Corollary 5.3.7.4. Let $U: \operatorname{\mathcal{E}}\rightarrow \operatorname{\mathcal{C}}$ be a cocartesian fibration of $\infty $-categories. Then, for every simplicial set $K$, the restriction map
\[ V: \operatorname{Fun}(K^{\triangleleft }, \operatorname{\mathcal{E}}) \rightarrow \operatorname{Fun}( K, \operatorname{\mathcal{E}}) \times _{ \operatorname{Fun}(K, \operatorname{\mathcal{C}}) } \operatorname{Fun}(K^{\triangleleft }, \operatorname{\mathcal{C}}) \]
is also a cocartesian fibration. Moreover, a morphism $f$ in the $\infty $-category $\operatorname{Fun}(K^{\triangleleft }, \operatorname{\mathcal{E}})$ is $V$-cocartesian if and only if evaluation at the cone point of $K^{\triangleleft }$ carries $f$ to a $U$-cocartesian morphism of $\operatorname{\mathcal{E}}$.
Proof.
We have a commutative diagram of $\infty $-categories
\[ \xymatrix@R =50pt{ \operatorname{Fun}(K^{\triangleleft }, \operatorname{\mathcal{E}}) \ar [r]^-{V} \ar [d] & \operatorname{Fun}( K^{\triangleleft }, \operatorname{\mathcal{C}}) \times _{ \operatorname{Fun}(K, \operatorname{\mathcal{C}}) } \operatorname{Fun}(K, \operatorname{\mathcal{E}}) \ar [r] \ar [d] & \operatorname{Fun}(K^{\triangleleft }, \operatorname{\mathcal{C}}) \ar [d] \\ \operatorname{\mathcal{E}}\vec{\times }_{ \operatorname{Fun}(K, \operatorname{\mathcal{E}}) } \operatorname{Fun}(K, \operatorname{\mathcal{E}}) \ar [r]^-{V'} & \operatorname{\mathcal{C}}\vec{\times }_{ \operatorname{Fun}(K, \operatorname{\mathcal{C}}) } \operatorname{Fun}(K, \operatorname{\mathcal{E}}) \ar [r] & \operatorname{\mathcal{C}}\vec{\times }_{ \operatorname{Fun}(K, \operatorname{\mathcal{C}}) } \operatorname{Fun}(K, \operatorname{\mathcal{C}}), } \]

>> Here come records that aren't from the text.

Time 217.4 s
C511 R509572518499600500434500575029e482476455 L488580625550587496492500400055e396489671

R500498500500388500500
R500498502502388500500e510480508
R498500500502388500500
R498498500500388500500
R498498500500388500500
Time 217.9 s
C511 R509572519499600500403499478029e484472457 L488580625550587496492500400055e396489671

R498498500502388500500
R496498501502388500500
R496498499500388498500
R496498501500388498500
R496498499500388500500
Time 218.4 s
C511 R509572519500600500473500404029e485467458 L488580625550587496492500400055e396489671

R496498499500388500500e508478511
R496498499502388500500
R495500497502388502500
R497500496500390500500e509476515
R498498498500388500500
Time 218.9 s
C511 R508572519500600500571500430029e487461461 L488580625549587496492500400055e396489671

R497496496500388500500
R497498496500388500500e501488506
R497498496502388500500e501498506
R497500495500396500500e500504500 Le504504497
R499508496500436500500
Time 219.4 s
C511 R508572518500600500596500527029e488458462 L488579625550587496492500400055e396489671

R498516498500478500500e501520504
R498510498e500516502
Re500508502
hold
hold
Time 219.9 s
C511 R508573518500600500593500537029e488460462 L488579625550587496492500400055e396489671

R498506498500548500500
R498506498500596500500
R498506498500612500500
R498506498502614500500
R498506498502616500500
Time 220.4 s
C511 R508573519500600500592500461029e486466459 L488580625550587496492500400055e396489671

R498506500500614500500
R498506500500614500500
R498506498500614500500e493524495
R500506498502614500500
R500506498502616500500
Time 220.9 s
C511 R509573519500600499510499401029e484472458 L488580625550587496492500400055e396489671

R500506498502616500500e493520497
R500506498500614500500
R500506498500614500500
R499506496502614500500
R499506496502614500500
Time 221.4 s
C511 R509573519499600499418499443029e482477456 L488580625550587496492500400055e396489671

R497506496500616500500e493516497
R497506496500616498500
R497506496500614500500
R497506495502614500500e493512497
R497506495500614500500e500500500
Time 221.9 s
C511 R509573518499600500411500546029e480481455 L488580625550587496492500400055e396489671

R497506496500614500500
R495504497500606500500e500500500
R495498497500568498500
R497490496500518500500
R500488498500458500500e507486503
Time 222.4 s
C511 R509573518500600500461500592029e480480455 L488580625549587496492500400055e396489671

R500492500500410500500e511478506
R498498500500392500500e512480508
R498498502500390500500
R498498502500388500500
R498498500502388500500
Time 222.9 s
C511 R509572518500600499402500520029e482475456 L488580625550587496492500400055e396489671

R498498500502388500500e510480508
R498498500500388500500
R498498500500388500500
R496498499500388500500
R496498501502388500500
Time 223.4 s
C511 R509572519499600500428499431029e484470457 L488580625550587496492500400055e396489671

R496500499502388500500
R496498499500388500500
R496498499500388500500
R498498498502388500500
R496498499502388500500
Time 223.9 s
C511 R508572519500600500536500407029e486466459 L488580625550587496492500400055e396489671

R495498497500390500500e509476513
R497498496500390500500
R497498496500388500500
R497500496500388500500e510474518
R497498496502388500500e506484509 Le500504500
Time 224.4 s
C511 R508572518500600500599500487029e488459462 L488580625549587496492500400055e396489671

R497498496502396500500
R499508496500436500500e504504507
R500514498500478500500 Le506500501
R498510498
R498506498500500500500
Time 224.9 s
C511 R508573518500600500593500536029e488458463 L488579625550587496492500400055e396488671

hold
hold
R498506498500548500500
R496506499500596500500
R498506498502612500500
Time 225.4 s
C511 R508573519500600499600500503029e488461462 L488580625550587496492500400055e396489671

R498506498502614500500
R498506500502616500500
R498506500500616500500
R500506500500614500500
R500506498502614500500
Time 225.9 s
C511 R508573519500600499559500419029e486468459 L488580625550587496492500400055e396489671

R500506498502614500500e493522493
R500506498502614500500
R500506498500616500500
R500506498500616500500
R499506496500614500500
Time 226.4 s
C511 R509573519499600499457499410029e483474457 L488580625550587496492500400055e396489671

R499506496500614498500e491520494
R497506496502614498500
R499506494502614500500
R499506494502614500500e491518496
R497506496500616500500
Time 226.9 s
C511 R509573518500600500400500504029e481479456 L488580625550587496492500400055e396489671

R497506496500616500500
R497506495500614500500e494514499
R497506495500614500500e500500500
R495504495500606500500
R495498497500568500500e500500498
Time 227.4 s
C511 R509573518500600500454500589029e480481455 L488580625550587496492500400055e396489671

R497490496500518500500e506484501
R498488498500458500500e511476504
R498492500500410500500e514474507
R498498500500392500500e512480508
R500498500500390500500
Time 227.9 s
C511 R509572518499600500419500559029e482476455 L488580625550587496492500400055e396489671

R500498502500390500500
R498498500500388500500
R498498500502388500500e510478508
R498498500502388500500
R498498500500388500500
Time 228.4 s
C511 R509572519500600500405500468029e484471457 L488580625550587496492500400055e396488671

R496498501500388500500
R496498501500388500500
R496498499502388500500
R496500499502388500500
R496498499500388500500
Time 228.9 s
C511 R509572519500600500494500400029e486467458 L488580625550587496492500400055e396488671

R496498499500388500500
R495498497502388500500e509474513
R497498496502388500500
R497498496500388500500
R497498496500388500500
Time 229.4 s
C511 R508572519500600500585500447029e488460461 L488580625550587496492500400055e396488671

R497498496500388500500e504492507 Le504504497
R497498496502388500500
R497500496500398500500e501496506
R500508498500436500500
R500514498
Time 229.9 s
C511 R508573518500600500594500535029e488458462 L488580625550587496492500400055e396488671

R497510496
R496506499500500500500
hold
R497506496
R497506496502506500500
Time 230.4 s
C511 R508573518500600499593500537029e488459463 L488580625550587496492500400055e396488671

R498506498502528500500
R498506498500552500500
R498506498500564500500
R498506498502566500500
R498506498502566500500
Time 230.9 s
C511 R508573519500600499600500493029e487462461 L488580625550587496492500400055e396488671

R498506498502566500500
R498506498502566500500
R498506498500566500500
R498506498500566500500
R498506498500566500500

where the right square is a pullback diagram and the outer vertical maps are the equivalences supplied by Example 4.6.4.9. It follows from Proposition 5.3.7.2 that $V'$ is a cocartesian fibration, and that a morphism in the $\infty $-category $\operatorname{\mathcal{E}}\vec{\times }_{ \operatorname{Fun}(K, \operatorname{\mathcal{E}}) } \operatorname{Fun}(K, \operatorname{\mathcal{E}})$ is $V'$-cocartesian if and only if its image in $\operatorname{\mathcal{E}}$ is $V$-cocartesian. Moreover, the morphism $V$ is an isofibration (Proposition 4.4.5.1). By virtue of Theorem 5.1.6.1, it will suffice to show that the middle horizontal map is also an equivalence of $\infty $-categories. This follows from Corollary 4.5.3.33, since the right horizontal maps are pullbacks of the isofibration $U^{K}: \operatorname{Fun}(K, \operatorname{\mathcal{E}}) \rightarrow \operatorname{Fun}(K, \operatorname{\mathcal{C}})$ (Corollary 4.4.5.6.
$\square$